The use of insects for animal feed is likely to develop more and more in the next decades. According to the latest insights, the market for edible insects for animal feed could extend to USD 2386 million by the end of 2029 [4]. Some companies have already developed and started processing insects in compound feed in Europe, such as PROTIX (Hertogenbosch, The Netherlands), AgriProtein (London, UK), Ynsect (Evry-Courcouronnes, France), and INNOVAFEED (Paris, France). As already mentioned by [7], the use of insect meals as ingredients in animal production require the development, validation, and implementation of analytical tools to ensure nutritional quality. Therefore, it is essential to have rapid and reliable methods to determine their chemical composition. Near-infrared spectroscopy (NIRS), combined with multivariate analysis, presents many advantages. It is a fast and easy technique (minimal sample preparation) for the quantitative determination of several nutritional parameters simultaneously (multi-parameter). It is also considered a green method (it uses little or no chemical reagents), which can be implemented in industry (online analysis) for quality and process control. It has proved to be an effective and reliable method in determining the chemical composition of many food and feed products [17]. Previous studies dealing with NIRS demonstrated the possibility of determining the moisture and protein content [9], as well as the amino and fatty acid composition [11,18], of mealworm larvae, but the chitin content was never investigated.
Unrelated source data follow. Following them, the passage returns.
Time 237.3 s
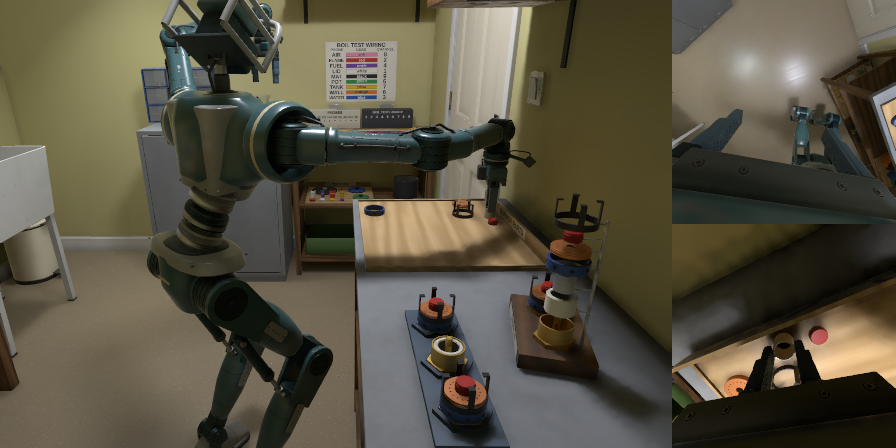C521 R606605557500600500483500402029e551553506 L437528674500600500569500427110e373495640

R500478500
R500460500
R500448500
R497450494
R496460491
Applying NIRS specifically to chitin determination of insect powder would be a novel contribution to the field, offering a rapid, non-destructive, and cost-effective method for quantifying this important insect component.
This study aims to evaluate relatively simple gravimetric methods that are suitable for use in resource-limited laboratories, including quality control and process control settings. Ultimately, the goal is to use the gravimetric method as a reference for developing calibration models based on the near-infrared spectroscopy (NIRS), with the aim of predicting the quality of insect meals in a rapid and non-destructive manner.

2. Materials and Methods

2.1. Chitin Estimation

2.1.1. Insect Samples

For chitin determination, two gravimetric methods were used and compared between two labs (CRA-W and EUROFINS labs) and with a reference method. A set of 20 samples of Tenebrio molitor larvae meal was used for this purpose.

2.1.2. Reference Analysis

The reference values (wet chemistry analyses) were realized to determine the chemical composition of the samples. In particular, dry matter, protein, fat, and two methods for chitin estimation based on measuring fibers in the samples were determined. All samples were milled (IKA blender, IKA, Staufen, Germany) prior to analysis to achieve a granulometry below 1 mm. Dry matter content was determined gravimetrically by drying the sample in an oven at 103 °C for four hours. Nitrogen was determined using the Kjeldahl method, with a conversion factor of 6.25 to express nitrogen as protein content [19]. Some discussion remains on the exact value of this conversion factor. Some proposed values for this factor can be found in several works, and it seems to be species dependent [20,21,22]. For fat content, gravimetric extraction was performed with a SoxtecTM 2055 (FOSS, Hilleroed, Denmark) with petroleum ether (40/60).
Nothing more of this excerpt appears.